Combate ao assédio moral no trabalho

Enviada em 29/06/2021

O escritor austríaco Stefan Zweig, dada a perseguição nazista na Europa, veio para o Brasil e se radicou no Rio de Janeiro. Influenciado pela cordialidade e potencial dos brasileiros, Zweig exaltou o seu novo país por meio do livro, cujo título ainda é, muitas vezes, repetido: “Brasil, país do futuro”. No entanto, a presença do assédio moral no ambiente de trabalho permite inferir que sua previsão limitou-se às páginas da sua obra. Em razão desse cenário, é preciso compreender que a sobrecarga deliberada de trabalho está diretamente associada a condutas abusivas e repetidas neste ambiente, bem como questionar por que a sonegação de direitos e vigilância excessiva constante impactam no corpo social.

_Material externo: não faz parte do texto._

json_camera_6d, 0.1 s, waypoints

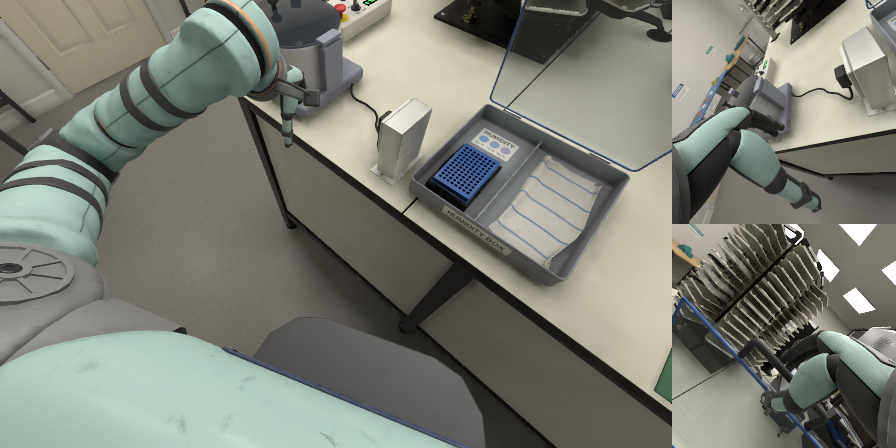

Em face desse questionamento inicial, é preciso esclarecer que a constante exposição do operário a situações desmoralizantes está relacionada não só a pressão que este sofre, mas também ao poder hierárquico utilizado pelo assediador para diminuir seu subordinado. Por conseguinte, consoante ao pensamento de Marilena Chauí, filósofa brasileira, a ética deveria fundamentar-se em torno de ideias e práticas positivas de liberdade e felicidade. Contudo, ao lançar olhar sobre a realidade, nota-se que as condições as quais os trabalhadores são expostos são capazes de ocasionar danos a saúde mental, em virtude da repetição de um comportamento abusivo que atenta contra a dignidade psíquico-emocional. Logo, fica claro que muitos usam pessoas a seu benefício, para manipulá-las até alcançar seus ideiais.

Nesse contexto, outra questão pontual é o fato de que a vigilância excessiva caracteriza um quadro humilhante ao operário, haja vista que este perde seus direitos como trabalhador e sofre pressões constantes. Sob esse viés, cabe observar que, conforme enuncia Zygmunt Bauman, a era moderna levou a liquidez das noções universais e, com isso, passou-se a valorizar o individual e a vida a partir de uma transitoriedade universal. À luz desse raciocínio, pode-se afirmar que o assédio moral ocasiona prejuízos emocionais e o descrédito em relação aos demais trabalhadores, caracterizando uma ofensa à dignidade. Portanto, de nada adianta analisar esse contexto de discriminação, se a questão do individualismo não estiver em pauta.

Isso posto, conclui-se que, enquanto não houver medidas que combatam essas condutas abusivas e humilhantes, a questão que envolve o assédio moral continuará presente no trabalho. Assim, é fundamental que o Ministério da Educação promova palestras para jovens e adultos, além de divulgá-las nos meios midiáticos, a fim de que haja maior lucidez sobre o assunto e atingir um público cada vez maior. Concomitantemente, cabe ao poder público fazer parcerias com o Ministério do Trabalho, estabelecendo leis que fiscalizem e punam os assediadores. Com essas iniciativas, espera-se alcançar o “país do futuro” descrito por Stefan Zweig e promover o bem-estar social.